Defending your database delivery pipeline against drift



The simplest way to prevent drift is to prohibit direct changes to the production DB. But this is not necessarily a panacea. Until the gaps in your delivery capability are identified and addressed, an adaptive approach towards drift may be required.

Drift in database delivery blog series

If, after having assessed your environment , you expect that your environment will be affected by drift at some point, you might be thinking about next steps. While there are some useful techniques and tools in this space , these tend to address the symptoms of the problem rather than its underlying causes. In this post I'll look at a couple of ways of dealing with drift in an enterprise environment, including the trade-offs involved with each approach.

The Non-negotiable approach

One method of attempting to tackle drift is to simply adopt a hard-line position on all database changes, decreeing that under no circumstances should the pipeline be bypassed in favour of out-of-process deployments (be they automated or otherwise). The obvious advantage of this type of approach is in its simplicity; by making compliance a clear-cut issue, the scope for misinterpretation is virtually nil. But while clearly communicating expectations is important, towing such a strict line may not necessarily work in your favour.

Why issuing ultimatums can be an own goal

In the previous post , I outlined some of the ways in which a database pipeline can fall short of an enterprise's delivery needs. And while there is a lot of truth to the adage if it hurts, do it more often , attempting to conquer every change use case before firmly grasping the constraints of your environment may turn out to be counterproductive.

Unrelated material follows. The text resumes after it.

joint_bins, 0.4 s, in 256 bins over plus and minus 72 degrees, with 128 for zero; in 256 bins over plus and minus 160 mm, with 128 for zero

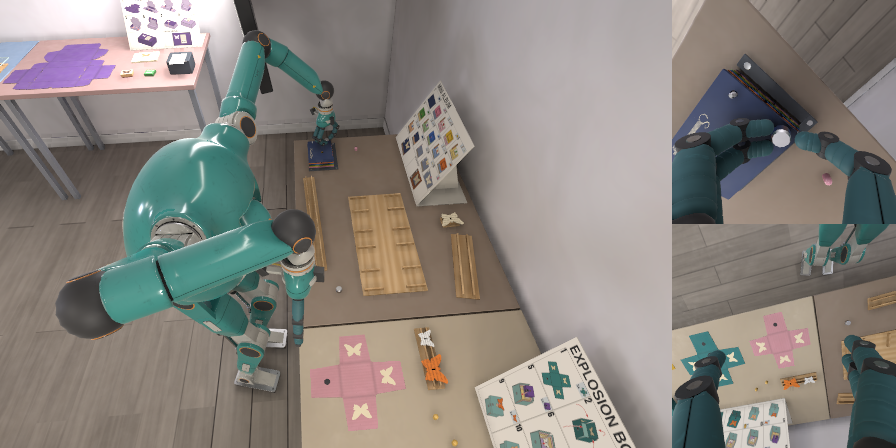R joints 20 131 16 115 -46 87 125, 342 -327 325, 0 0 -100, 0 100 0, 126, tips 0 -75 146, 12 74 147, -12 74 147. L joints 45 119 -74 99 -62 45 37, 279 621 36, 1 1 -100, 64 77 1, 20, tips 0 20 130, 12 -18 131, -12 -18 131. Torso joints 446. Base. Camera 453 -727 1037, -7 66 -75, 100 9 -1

What I've witnessed with teams that follow such a strict approach is that it tends to lead to creative workarounds being deployed to production in a covert way (e.g. schema changes performed via application code). While this may reflect deeper cultural issues in an organisation, it's important to consider the team's appetite for large scale change at the outset of any process improvement. The last thing you want to hear when embarking on such an ambitious project is the phrase "let's just go back to the old way", before you've even had a chance to show the value of your pipeline.

Fortunately there is another way to deal with drift that doesn't involve taking such a hard-line stance; instead of requiring a big bang process change to take place, it favours a more flexible approach to how the pipeline is introduced.

The Tolerance-within-limits approach

Rather than seeing drift as something to be avoided at all costs, an alternative is to build a degree of tolerance into the pipeline so it can accommodate changes applied via an alternate deployment method. At first this may seem like giving up and letting chaos reign, but as I hope to illustrate there is a difference between taking a calculated decision to relax the rules versus simply abandoning them altogether.

Understanding your constraints

Say, for example, you anticipate that you pipeline will be able to handle 9 out of 10 of the database change use cases. But every now and again that pesky 1 in 10 comes along that your pipeline doesn't support, for example:

  • When a data change requires capabilities that your dev tooling/migration framework doesn't have (e.g. the ability to atomically apply changes across database boundaries)
  • When the data change will need to be performed in batches over a number of days (more on this below)
  • When a COTS software vendor needs to apply a change to your database with a custom tool
  • When you're doing almost anything with SQL replication

Until such time as the pipeline can handle every single one of your deployment use cases (assuming that goal is achievable or even desirable), adopting a more tolerant approach toward drift may be needed.

Pragmatically dealing with drift

Think of it as approaching the problem with an adaptive mindset: by taking a hard look at your pipeline's capabilities (or lack thereof), you'll be in a better position to serve the needs of each change use case that comes along. If you're just starting to think about automating database deployments, this approach also has the benefit of lowering the barrier to entry as you'll be able to start your pipeline off with a reduced scope.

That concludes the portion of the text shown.